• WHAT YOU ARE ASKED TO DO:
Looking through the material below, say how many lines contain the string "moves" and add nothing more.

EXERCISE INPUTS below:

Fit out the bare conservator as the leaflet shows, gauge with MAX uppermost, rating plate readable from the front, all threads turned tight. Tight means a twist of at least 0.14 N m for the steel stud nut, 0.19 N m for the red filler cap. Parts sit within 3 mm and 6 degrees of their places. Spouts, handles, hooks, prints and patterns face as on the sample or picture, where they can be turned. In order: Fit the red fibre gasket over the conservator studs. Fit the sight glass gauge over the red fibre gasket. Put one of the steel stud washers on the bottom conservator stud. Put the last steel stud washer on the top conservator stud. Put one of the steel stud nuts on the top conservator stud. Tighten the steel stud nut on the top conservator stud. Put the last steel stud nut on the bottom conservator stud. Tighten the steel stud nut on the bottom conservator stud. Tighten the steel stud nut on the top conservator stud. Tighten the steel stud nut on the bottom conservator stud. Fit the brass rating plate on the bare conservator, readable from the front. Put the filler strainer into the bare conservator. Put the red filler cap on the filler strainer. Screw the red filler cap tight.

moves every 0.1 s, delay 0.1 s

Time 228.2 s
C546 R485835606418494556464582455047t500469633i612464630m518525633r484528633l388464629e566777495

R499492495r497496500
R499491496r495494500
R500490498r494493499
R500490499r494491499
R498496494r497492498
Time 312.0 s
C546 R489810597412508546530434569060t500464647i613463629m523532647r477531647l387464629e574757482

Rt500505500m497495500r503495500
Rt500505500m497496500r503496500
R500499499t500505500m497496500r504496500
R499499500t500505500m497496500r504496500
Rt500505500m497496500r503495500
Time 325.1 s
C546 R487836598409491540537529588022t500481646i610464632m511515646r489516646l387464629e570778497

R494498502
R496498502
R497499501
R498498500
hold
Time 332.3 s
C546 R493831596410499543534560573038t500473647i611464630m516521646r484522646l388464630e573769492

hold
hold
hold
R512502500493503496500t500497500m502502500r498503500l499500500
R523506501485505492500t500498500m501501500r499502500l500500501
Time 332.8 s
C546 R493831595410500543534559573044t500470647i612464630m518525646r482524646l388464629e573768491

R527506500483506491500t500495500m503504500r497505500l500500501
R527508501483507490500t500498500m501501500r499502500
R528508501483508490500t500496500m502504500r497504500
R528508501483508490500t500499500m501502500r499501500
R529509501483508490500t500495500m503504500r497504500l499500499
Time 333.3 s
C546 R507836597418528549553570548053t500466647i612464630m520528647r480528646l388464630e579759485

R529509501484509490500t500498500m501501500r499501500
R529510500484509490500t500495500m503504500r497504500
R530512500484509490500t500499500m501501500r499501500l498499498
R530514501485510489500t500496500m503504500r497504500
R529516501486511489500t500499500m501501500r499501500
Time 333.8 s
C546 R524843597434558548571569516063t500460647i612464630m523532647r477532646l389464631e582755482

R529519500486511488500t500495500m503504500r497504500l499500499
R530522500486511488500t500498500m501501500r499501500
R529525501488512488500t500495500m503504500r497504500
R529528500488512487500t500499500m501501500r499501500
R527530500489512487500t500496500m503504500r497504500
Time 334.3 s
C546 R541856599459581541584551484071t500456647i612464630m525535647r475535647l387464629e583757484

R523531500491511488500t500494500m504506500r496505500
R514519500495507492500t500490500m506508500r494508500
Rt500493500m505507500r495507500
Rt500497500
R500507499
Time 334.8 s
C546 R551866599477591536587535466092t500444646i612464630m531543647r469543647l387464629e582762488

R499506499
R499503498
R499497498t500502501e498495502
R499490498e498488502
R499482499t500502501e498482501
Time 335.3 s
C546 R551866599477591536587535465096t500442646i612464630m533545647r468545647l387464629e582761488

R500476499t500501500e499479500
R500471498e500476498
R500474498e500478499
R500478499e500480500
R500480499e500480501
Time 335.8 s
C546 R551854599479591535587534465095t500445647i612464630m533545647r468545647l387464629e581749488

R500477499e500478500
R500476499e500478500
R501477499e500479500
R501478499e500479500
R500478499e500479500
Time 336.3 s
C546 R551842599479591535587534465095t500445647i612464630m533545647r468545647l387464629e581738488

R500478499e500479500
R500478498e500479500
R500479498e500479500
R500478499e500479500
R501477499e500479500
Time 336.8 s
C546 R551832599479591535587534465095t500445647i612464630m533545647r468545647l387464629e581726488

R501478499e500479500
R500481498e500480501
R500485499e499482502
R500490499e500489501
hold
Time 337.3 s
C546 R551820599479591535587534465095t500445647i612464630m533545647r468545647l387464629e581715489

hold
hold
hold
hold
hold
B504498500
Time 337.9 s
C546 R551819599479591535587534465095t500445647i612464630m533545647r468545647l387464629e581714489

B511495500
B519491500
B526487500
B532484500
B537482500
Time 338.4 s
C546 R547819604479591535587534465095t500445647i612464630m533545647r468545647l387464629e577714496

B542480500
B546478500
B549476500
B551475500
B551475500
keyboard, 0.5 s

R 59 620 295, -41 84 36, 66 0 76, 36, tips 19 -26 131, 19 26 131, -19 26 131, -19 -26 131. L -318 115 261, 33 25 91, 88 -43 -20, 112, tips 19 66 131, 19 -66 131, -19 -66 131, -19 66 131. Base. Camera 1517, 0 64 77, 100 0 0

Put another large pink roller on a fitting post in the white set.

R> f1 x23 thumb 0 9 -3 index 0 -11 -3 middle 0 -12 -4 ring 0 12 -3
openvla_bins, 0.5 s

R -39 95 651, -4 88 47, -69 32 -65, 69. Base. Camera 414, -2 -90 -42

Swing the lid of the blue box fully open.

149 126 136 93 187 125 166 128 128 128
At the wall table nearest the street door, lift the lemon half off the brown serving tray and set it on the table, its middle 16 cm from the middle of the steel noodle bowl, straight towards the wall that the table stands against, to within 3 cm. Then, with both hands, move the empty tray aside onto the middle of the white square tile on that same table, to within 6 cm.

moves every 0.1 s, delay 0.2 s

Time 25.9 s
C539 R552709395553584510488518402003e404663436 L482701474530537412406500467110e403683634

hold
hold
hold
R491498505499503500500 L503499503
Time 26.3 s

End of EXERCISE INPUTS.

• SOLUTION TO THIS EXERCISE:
2